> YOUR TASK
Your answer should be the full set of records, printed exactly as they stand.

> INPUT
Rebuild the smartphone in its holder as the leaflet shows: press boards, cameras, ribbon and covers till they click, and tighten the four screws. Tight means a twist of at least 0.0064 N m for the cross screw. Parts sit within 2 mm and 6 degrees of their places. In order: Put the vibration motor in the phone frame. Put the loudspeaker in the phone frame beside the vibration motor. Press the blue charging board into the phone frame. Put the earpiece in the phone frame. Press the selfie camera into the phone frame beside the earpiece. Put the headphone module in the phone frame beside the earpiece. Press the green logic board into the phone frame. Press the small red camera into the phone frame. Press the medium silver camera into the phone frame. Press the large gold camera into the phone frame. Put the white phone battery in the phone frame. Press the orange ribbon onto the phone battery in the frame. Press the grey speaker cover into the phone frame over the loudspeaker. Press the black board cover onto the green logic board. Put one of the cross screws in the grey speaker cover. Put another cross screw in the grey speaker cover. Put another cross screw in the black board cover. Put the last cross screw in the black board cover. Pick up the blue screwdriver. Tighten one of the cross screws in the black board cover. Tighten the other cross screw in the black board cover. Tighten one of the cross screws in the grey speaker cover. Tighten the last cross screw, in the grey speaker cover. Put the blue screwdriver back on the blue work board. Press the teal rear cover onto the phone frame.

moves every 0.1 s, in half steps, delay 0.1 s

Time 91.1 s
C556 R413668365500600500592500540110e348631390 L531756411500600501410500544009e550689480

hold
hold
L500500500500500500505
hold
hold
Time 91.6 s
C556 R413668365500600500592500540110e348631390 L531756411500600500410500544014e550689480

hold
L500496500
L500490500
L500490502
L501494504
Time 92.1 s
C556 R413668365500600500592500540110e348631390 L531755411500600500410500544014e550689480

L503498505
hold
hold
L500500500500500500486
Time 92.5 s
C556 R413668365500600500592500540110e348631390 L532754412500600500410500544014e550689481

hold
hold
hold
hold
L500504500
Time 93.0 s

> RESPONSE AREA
Rebuild the smartphone in its holder as the leaflet shows: press boards, cameras, ribbon and covers till they click, and tighten the four screws. Tight means a twist of at least 0.0064 N m for the cross screw. Parts sit within 2 mm and 6 degrees of their places. In order: Put the vibration motor in the phone frame. Put the loudspeaker in the phone frame beside the vibration motor. Press the blue charging board into the phone frame. Put the earpiece in the phone frame. Press the selfie camera into the phone frame beside the earpiece. Put the headphone module in the phone frame beside the earpiece. Press the green logic board into the phone frame. Press the small red camera into the phone frame. Press the medium silver camera into the phone frame. Press the large gold camera into the phone frame. Put the white phone battery in the phone frame. Press the orange ribbon onto the phone battery in the frame. Press the grey speaker cover into the phone frame over the loudspeaker. Press the black board cover onto the green logic board. Put one of the cross screws in the grey speaker cover. Put another cross screw in the grey speaker cover. Put another cross screw in the black board cover. Put the last cross screw in the black board cover. Pick up the blue screwdriver. Tighten one of the cross screws in the black board cover. Tighten the other cross screw in the black board cover. Tighten one of the cross screws in the grey speaker cover. Tighten the last cross screw, in the grey speaker cover. Put the blue screwdriver back on the blue work board. Press the teal rear cover onto the phone frame.

moves every 0.1 s, in half steps, delay 0.1 s

Time 91.1 s
C556 R413668365500600500592500540110e348631390 L531756411500600501410500544009e550689480

hold
hold
L500500500500500500505
hold
hold
Time 91.6 s
C556 R413668365500600500592500540110e348631390 L531756411500600500410500544014e550689480

hold
L500496500
L500490500
L500490502
L501494504
Time 92.1 s
C556 R413668365500600500592500540110e348631390 L531755411500600500410500544014e550689480

L503498505
hold
hold
L500500500500500500486
Time 92.5 s
C556 R413668365500600500592500540110e348631390 L532754412500600500410500544014e550689481

hold
hold
hold
hold
L500504500
Time 93.0 s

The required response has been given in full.